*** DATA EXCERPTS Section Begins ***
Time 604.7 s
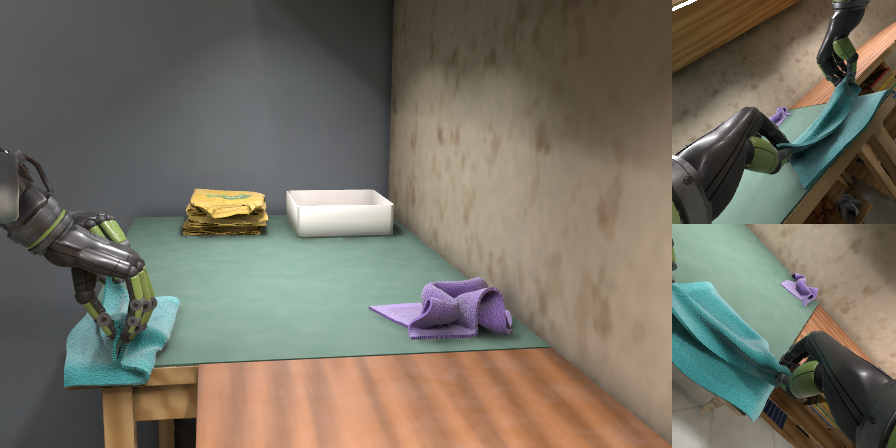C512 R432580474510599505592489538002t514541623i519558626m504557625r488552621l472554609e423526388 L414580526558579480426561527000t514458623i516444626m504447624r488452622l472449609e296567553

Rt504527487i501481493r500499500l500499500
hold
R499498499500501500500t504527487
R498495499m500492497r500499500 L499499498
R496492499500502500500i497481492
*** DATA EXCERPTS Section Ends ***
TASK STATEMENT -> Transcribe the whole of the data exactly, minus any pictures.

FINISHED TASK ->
Time 604.7 s
C512 R432580474510599505592489538002t514541623i519558626m504557625r488552621l472554609e423526388 L414580526558579480426561527000t514458623i516444626m504447624r488452622l472449609e296567553

Rt504527487i501481493r500499500l500499500
hold
R499498499500501500500t504527487
R498495499m500492497r500499500 L499499498
R496492499500502500500i497481492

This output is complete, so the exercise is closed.